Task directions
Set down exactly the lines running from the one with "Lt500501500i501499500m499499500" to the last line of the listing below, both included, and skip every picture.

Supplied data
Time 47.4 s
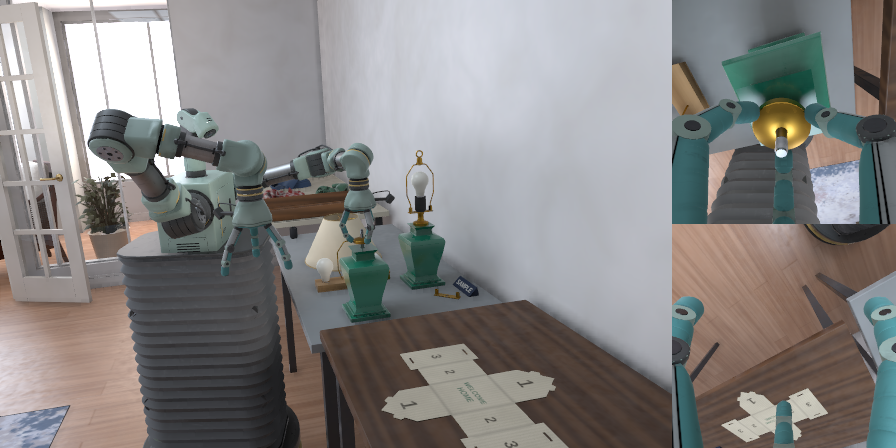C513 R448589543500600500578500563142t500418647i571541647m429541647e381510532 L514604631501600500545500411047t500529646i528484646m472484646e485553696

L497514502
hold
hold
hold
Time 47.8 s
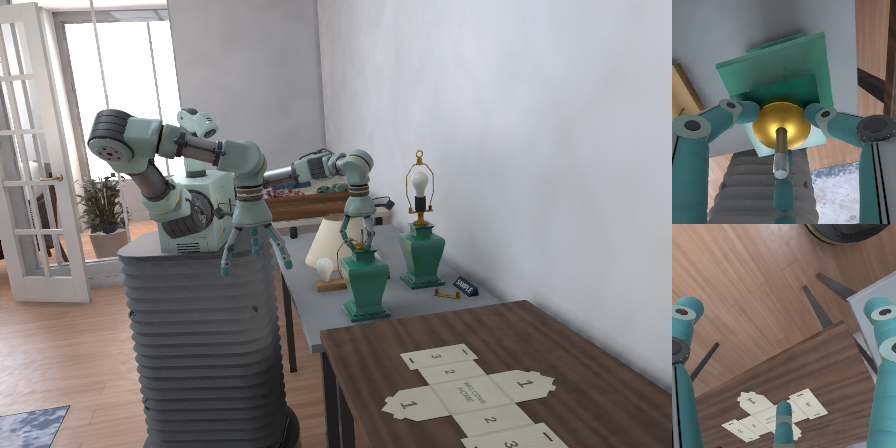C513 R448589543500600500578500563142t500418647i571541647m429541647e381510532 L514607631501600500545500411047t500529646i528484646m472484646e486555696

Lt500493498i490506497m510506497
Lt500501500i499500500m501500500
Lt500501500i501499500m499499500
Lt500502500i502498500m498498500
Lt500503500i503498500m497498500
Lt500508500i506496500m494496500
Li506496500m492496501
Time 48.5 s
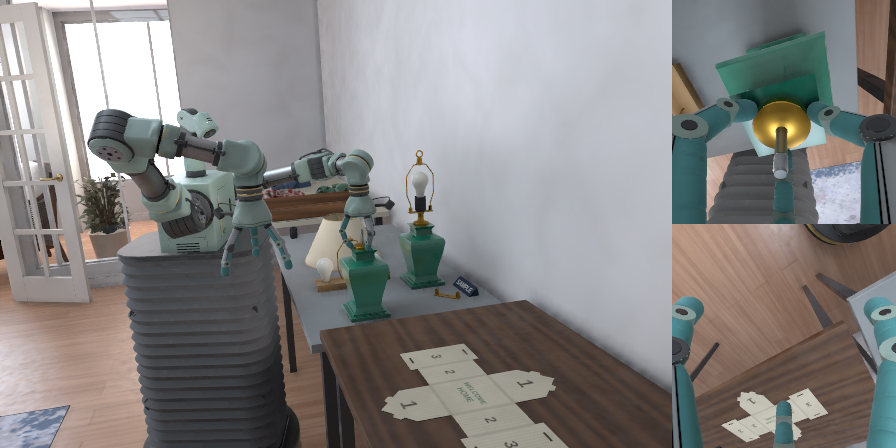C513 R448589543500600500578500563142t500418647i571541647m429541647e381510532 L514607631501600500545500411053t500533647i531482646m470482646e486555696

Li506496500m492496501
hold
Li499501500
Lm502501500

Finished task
Lt500501500i501499500m499499500
Lt500502500i502498500m498498500
Lt500503500i503498500m497498500
Lt500508500i506496500m494496500
Li506496500m492496501
Time 48.5 s
C513 R448589543500600500578500563142t500418647i571541647m429541647e381510532 L514607631501600500545500411053t500533647i531482646m470482646e486555696

Li506496500m492496501
hold
Li499501500
Lm502501500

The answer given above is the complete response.